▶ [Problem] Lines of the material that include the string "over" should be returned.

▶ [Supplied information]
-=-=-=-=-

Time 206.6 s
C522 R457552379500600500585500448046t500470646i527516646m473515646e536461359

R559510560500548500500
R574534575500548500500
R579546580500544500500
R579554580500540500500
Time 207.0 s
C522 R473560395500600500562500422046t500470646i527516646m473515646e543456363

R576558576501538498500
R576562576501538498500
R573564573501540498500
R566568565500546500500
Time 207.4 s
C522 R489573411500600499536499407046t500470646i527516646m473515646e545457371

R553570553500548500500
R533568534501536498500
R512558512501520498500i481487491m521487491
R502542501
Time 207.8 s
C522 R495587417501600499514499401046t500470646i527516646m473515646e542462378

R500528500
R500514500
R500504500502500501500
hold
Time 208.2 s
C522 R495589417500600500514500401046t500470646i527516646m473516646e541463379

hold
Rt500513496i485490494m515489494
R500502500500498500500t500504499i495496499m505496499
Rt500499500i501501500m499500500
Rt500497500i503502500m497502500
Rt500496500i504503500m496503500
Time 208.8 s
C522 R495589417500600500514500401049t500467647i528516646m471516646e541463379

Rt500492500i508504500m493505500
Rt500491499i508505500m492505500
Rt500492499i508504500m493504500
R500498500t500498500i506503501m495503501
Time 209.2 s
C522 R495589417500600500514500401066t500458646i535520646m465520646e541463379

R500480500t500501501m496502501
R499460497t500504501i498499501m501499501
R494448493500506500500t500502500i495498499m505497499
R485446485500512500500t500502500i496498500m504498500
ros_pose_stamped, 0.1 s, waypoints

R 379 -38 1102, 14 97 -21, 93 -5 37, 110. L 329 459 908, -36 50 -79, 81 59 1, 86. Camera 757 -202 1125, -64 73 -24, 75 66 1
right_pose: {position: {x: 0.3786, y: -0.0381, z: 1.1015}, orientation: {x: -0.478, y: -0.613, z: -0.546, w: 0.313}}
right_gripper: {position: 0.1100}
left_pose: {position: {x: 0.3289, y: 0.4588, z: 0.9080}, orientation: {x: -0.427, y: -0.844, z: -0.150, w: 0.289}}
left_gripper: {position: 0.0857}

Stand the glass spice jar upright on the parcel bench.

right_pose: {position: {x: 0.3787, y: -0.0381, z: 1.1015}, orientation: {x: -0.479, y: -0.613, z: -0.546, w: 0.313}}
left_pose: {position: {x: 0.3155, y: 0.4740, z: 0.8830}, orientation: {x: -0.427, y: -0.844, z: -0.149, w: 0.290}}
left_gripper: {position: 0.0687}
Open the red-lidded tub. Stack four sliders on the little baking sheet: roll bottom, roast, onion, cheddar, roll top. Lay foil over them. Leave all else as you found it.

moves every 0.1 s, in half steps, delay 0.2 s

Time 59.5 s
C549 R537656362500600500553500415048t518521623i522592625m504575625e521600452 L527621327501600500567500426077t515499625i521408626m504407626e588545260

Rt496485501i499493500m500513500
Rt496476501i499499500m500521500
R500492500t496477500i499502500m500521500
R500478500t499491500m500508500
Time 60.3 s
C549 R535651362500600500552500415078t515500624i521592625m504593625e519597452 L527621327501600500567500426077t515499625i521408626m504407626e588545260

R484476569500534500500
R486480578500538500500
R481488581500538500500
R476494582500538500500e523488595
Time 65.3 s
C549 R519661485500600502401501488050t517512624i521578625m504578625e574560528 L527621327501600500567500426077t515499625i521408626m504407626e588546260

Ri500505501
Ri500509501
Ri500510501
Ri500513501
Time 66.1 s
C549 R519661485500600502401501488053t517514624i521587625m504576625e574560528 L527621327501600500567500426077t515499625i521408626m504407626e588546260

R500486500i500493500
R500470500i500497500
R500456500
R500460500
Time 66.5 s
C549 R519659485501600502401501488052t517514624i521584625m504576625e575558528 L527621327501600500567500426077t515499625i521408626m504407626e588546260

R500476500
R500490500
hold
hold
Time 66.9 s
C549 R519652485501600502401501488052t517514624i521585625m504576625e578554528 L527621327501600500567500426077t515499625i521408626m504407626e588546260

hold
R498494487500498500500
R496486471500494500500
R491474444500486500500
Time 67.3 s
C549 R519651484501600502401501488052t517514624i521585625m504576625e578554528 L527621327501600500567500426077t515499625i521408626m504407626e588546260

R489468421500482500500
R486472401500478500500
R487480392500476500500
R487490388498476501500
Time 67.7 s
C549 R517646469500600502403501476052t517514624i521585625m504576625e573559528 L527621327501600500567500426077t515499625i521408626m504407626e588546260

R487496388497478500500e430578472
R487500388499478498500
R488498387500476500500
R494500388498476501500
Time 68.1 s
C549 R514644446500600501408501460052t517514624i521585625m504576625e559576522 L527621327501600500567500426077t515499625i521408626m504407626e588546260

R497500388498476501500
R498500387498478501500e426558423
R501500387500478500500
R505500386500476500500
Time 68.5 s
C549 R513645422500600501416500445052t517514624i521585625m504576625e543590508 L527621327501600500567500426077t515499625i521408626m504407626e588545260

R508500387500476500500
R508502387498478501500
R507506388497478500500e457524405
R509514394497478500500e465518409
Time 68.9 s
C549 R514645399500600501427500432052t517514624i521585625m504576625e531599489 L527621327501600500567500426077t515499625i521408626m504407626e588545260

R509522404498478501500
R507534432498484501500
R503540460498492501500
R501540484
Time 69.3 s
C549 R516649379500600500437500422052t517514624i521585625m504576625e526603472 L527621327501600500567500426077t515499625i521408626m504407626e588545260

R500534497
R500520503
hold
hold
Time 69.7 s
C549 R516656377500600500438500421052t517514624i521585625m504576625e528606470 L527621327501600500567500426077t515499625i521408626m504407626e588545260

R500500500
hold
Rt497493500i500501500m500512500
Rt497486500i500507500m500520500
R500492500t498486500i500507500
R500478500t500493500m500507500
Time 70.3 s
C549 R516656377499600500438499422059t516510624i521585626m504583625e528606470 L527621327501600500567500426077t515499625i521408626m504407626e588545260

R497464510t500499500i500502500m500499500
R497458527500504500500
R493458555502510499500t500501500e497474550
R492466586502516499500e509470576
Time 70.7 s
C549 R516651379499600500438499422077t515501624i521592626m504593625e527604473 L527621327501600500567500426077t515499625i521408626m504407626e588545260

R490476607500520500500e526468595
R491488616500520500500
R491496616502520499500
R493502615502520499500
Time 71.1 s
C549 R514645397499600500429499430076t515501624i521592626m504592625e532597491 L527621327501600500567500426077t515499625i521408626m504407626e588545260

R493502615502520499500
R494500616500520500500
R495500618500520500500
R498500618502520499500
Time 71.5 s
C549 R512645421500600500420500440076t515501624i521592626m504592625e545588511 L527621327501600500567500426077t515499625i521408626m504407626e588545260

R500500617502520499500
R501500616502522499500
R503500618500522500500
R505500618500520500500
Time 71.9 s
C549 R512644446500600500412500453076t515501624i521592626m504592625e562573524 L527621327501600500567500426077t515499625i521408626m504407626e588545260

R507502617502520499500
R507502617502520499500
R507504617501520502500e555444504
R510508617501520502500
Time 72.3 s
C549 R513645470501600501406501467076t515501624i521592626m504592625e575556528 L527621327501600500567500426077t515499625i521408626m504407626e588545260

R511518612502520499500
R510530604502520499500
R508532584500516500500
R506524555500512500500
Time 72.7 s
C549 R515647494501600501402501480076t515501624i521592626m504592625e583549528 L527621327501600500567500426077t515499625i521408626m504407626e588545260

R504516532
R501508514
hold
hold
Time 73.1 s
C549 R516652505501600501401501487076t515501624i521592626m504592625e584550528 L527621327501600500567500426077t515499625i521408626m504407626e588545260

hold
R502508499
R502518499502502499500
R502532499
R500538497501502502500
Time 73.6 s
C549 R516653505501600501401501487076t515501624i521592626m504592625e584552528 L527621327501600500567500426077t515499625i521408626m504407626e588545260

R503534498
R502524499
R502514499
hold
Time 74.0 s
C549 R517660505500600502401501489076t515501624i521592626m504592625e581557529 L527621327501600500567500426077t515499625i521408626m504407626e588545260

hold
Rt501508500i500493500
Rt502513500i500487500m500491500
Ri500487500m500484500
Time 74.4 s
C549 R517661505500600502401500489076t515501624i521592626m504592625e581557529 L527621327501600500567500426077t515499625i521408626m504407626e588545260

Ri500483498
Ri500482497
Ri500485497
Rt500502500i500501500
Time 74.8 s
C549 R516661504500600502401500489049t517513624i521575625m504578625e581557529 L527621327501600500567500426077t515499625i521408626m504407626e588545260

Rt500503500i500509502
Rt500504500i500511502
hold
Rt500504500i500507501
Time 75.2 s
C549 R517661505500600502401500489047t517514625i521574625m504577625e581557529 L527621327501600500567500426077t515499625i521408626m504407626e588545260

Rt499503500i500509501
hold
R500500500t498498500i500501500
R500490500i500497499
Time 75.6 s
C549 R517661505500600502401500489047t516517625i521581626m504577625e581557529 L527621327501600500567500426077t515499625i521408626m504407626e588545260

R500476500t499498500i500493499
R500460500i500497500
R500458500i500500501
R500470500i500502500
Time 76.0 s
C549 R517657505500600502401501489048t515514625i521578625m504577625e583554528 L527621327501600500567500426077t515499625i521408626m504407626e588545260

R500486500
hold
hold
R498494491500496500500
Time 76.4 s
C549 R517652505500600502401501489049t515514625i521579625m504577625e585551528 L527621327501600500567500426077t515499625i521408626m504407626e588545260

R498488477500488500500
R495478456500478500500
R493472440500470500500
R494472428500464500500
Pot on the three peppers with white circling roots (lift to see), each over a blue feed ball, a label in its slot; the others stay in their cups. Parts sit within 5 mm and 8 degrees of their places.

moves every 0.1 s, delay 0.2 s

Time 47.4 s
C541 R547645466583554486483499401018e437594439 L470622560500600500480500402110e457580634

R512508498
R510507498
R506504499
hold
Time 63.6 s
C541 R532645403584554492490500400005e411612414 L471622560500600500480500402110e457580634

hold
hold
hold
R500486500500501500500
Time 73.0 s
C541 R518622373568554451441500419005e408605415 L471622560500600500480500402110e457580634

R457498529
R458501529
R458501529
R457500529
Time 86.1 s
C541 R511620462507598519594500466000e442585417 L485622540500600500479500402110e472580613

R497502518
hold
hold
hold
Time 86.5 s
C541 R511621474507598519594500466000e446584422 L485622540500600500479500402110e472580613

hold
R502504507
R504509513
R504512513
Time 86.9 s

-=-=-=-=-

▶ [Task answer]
Open the red-lidded tub. Stack four sliders on the little baking sheet: roll bottom, roast, onion, cheddar, roll top. Lay foil over them. Leave all else as you found it.
Pot on the three peppers with white circling roots (lift to see), each over a blue feed ball, a label in its slot; the others stay in their cups. Parts sit within 5 mm and 8 degrees of their places.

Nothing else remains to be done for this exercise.